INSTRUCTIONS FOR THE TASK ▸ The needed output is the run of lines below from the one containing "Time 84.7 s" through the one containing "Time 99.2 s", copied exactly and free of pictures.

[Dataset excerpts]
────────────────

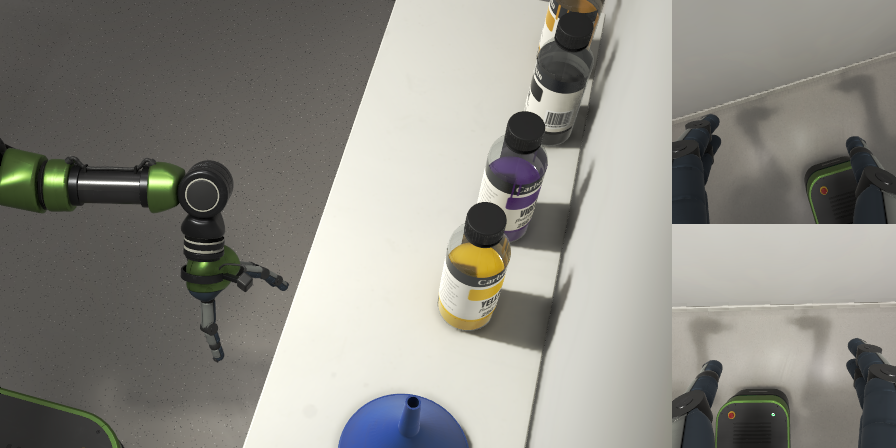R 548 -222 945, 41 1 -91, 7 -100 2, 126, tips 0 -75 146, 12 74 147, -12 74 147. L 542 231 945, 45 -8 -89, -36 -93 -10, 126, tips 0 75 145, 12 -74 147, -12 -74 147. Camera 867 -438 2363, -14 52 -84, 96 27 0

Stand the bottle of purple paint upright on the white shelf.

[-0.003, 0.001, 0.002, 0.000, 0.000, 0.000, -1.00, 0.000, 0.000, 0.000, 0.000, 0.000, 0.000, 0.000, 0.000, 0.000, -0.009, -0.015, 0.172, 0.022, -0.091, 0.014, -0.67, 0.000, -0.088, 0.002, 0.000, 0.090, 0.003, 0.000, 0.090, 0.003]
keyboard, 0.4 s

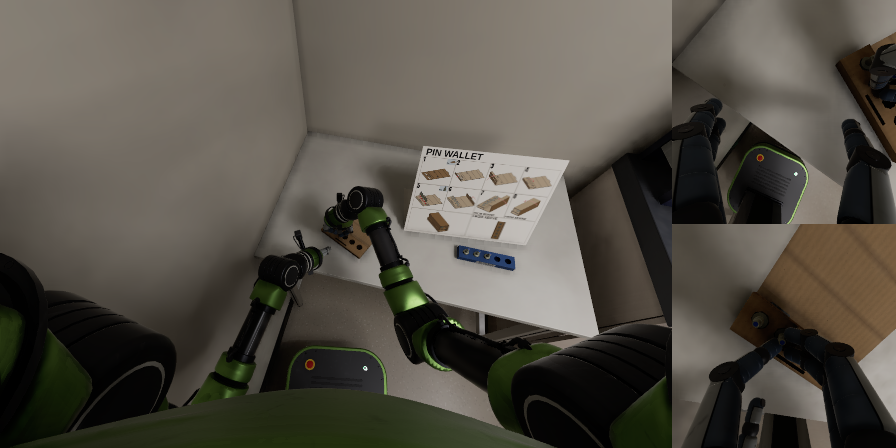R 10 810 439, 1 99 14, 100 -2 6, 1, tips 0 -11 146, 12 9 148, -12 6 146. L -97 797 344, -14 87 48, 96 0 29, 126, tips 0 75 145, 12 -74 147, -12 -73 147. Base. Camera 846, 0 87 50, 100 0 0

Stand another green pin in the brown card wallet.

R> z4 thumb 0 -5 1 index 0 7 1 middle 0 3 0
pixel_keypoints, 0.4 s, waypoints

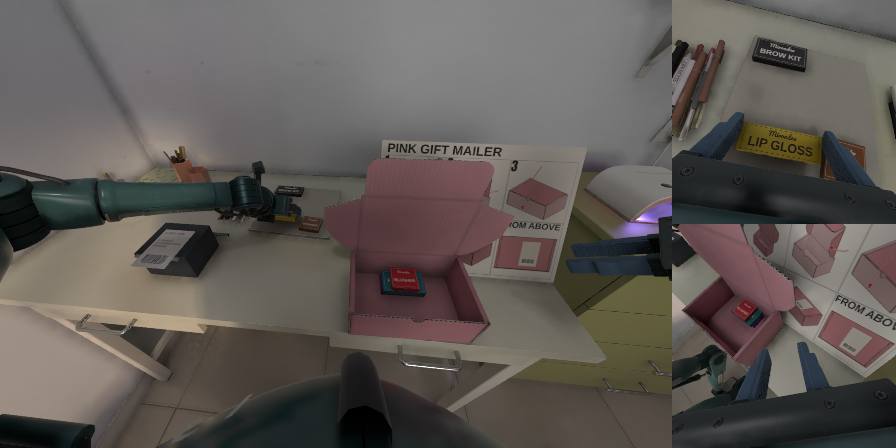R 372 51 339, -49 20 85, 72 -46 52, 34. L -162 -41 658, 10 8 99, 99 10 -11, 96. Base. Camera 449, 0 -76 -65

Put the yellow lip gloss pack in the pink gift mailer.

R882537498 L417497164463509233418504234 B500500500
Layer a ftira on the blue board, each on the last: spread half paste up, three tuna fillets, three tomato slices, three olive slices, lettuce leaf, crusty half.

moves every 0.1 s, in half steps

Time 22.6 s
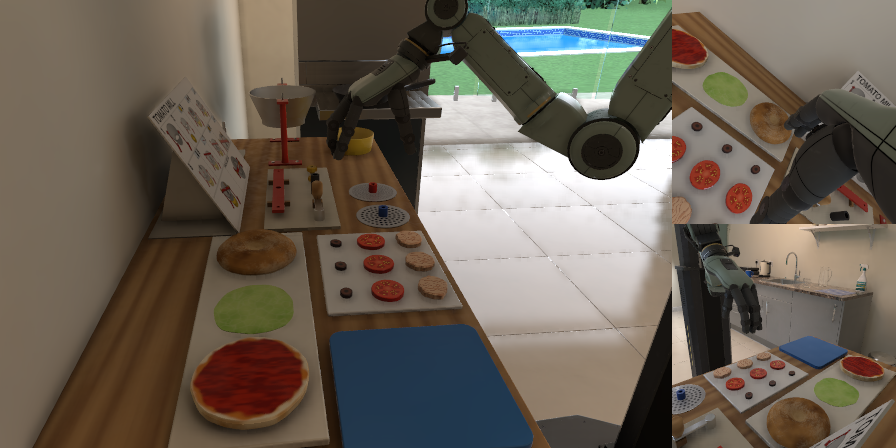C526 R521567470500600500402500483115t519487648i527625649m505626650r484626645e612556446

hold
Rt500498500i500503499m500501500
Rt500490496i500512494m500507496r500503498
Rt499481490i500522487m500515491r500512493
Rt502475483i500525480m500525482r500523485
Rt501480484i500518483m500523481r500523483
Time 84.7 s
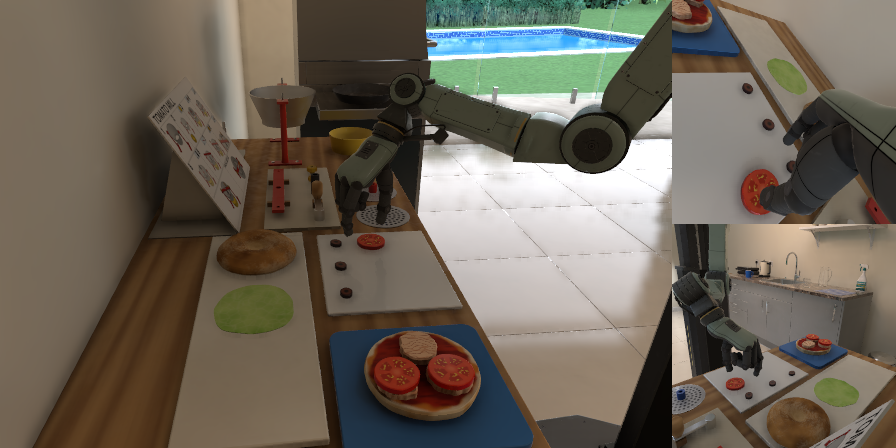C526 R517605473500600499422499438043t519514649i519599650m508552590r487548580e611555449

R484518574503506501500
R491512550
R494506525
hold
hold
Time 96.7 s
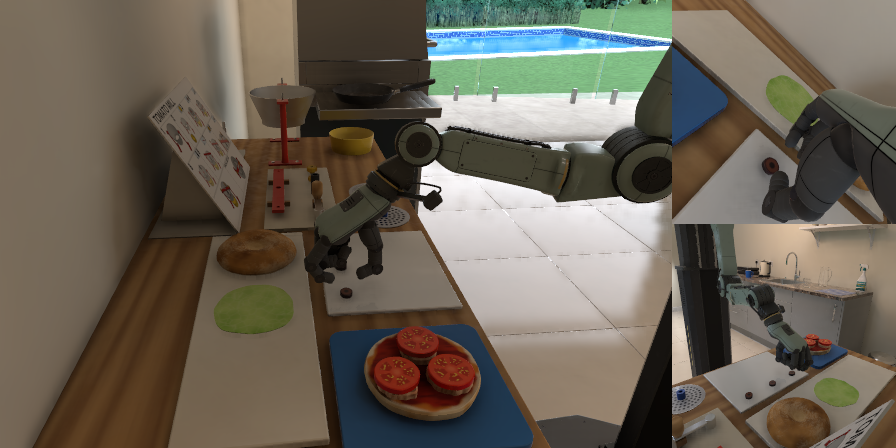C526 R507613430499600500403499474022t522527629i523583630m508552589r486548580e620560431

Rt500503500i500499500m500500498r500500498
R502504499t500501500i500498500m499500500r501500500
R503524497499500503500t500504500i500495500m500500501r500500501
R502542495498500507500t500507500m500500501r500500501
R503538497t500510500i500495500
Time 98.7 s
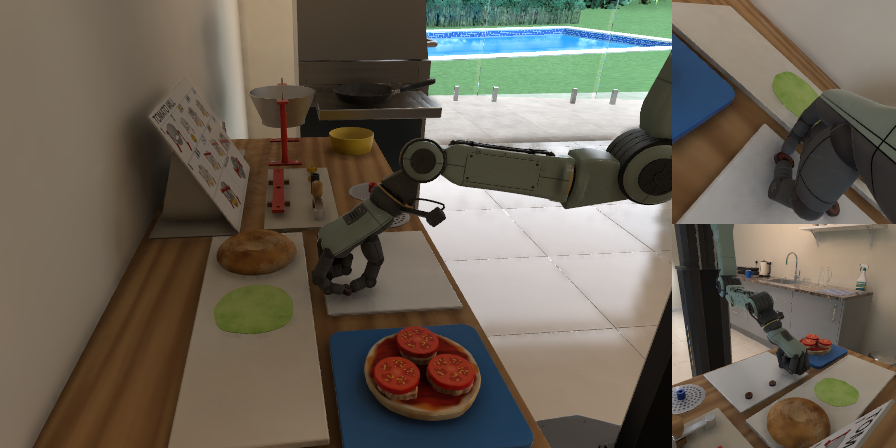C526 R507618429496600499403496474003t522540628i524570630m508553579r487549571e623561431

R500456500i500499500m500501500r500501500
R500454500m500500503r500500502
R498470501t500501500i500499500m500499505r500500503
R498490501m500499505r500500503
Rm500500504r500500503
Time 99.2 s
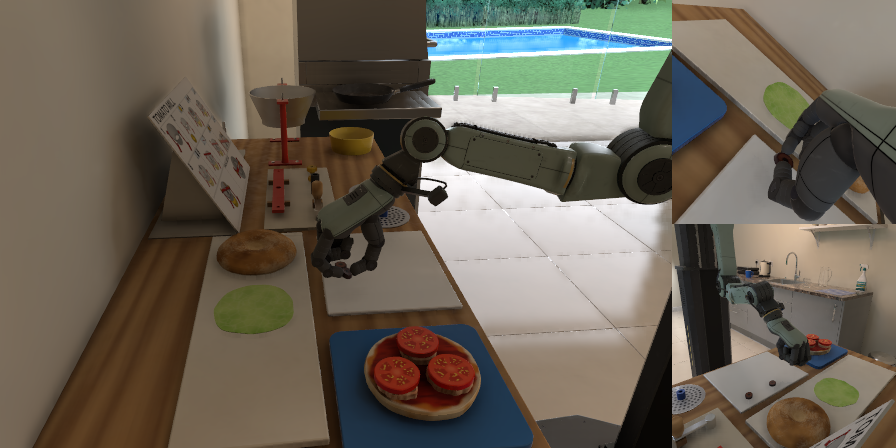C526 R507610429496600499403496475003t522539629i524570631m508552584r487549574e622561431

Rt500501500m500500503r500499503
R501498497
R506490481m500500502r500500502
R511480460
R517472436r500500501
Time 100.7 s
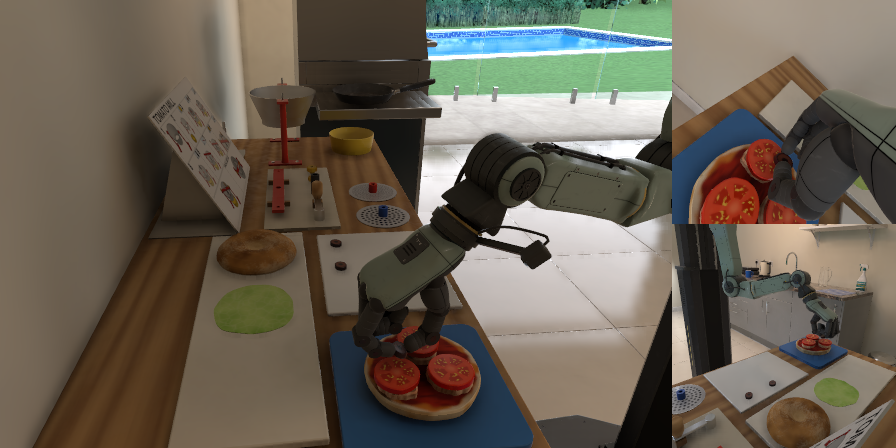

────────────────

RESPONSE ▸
Time 84.7 s
C526 R517605473500600499422499438043t519514649i519599650m508552590r487548580e611555449

R484518574503506501500
R491512550
R494506525
hold
hold
Time 96.7 s
C526 R507613430499600500403499474022t522527629i523583630m508552589r486548580e620560431

Rt500503500i500499500m500500498r500500498
R502504499t500501500i500498500m499500500r501500500
R503524497499500503500t500504500i500495500m500500501r500500501
R502542495498500507500t500507500m500500501r500500501
R503538497t500510500i500495500
Time 98.7 s
C526 R507618429496600499403496474003t522540628i524570630m508553579r487549571e623561431

R500456500i500499500m500501500r500501500
R500454500m500500503r500500502
R498470501t500501500i500499500m500499505r500500503
R498490501m500499505r500500503
Rm500500504r500500503
Time 99.2 s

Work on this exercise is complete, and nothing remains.